On March 16, the Alberta government appointed a facilitator to oversee the transition away from coal-fired generation in Alberta by 2030. The facilitator’s background is with large public power providers and centrally dispatched power systems and advising energy leaders in numerous countries around the world. The facilitator’s mandate was to provide options and preferred approaches to the Alberta government to phase out emissions from coal-fired generation by 2030 that will maintain both the reliability of Alberta’s electricity grid and price stability for consumers, while avoiding unnecessarily stranding capital. Throughout this process, the Alberta government has indicated that all parties are treated fairly. Capital Power will continue to actively participate in this process to ensure that fair compensation is received for the proposed accelerated closure of the company’s coal facilities. The facilitator has provided recommendations to the Alberta government and the Company expects the Alberta government will make a decision on the facilitator’s recommendations by the end of 2016.
On Jan. 26, the Alberta government tasked the Alberta Electric System Operator (AESO) to develop and implement a plan to bring on new renewable electricity generation capacity to the grid by 2030 in connection with the CLP. The Company expects that the process will operate in concert with the retirement of the current coal generating units. The Alberta government also confirmed that it has not chosen to fundamentally alter the current wholesale electricity market structure.

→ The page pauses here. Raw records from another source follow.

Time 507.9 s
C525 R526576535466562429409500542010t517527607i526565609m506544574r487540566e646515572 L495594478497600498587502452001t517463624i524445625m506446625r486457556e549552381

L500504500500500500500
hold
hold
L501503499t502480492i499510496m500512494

The AESO undertook a process to receive industry perspectives regarding various elements of the Renewable Electricity Program (REP), and provided its recommendations regarding the REP to the Alberta government on May 31. The recommendations have not been made public. On Sept. 14, the Alberta government confirmed a firm target of achieving 30% of Alberta’s electricity use by 2030 from renewable energy sources, and announced that the Alberta government would support 5,000 MW of additional renewable capacity to help achieve that target. It is currently expected that the Alberta government will provide direction on the REP during the fourth quarter of 2016, and the AESO currently expects to initiate the process for the first procurement by year-end.
Capital Power is a growth-oriented North American power producer headquartered in Edmonton, Alberta. It owns more than 3,200 MW of power generation capacity at 18 facilities across North America.